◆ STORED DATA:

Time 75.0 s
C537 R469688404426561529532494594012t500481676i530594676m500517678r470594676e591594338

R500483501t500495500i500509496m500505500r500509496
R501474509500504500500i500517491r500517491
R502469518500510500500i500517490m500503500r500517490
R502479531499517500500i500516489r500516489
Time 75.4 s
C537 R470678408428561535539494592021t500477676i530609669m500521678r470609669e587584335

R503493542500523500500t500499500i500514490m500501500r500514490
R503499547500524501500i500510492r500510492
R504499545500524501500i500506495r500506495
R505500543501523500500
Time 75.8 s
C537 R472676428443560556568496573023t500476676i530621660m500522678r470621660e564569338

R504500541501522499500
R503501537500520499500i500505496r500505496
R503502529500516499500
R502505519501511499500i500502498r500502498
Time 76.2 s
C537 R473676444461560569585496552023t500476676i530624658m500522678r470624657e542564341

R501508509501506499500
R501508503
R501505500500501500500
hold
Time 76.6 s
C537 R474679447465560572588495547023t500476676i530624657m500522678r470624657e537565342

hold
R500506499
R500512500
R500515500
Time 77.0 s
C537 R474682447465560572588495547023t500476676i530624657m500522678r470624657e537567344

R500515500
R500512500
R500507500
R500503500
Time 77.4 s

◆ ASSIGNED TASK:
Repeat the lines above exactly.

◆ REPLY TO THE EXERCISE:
Time 75.0 s
C537 R469688404426561529532494594012t500481676i530594676m500517678r470594676e591594338

R500483501t500495500i500509496m500505500r500509496
R501474509500504500500i500517491r500517491
R502469518500510500500i500517490m500503500r500517490
R502479531499517500500i500516489r500516489
Time 75.4 s
C537 R470678408428561535539494592021t500477676i530609669m500521678r470609669e587584335

R503493542500523500500t500499500i500514490m500501500r500514490
R503499547500524501500i500510492r500510492
R504499545500524501500i500506495r500506495
R505500543501523500500
Time 75.8 s
C537 R472676428443560556568496573023t500476676i530621660m500522678r470621660e564569338

R504500541501522499500
R503501537500520499500i500505496r500505496
R503502529500516499500
R502505519501511499500i500502498r500502498
Time 76.2 s
C537 R473676444461560569585496552023t500476676i530624658m500522678r470624657e542564341

R501508509501506499500
R501508503
R501505500500501500500
hold
Time 76.6 s
C537 R474679447465560572588495547023t500476676i530624657m500522678r470624657e537565342

hold
R500506499
R500512500
R500515500
Time 77.0 s
C537 R474682447465560572588495547023t500476676i530624657m500522678r470624657e537567344

R500515500
R500512500
R500507500
R500503500
Time 77.4 s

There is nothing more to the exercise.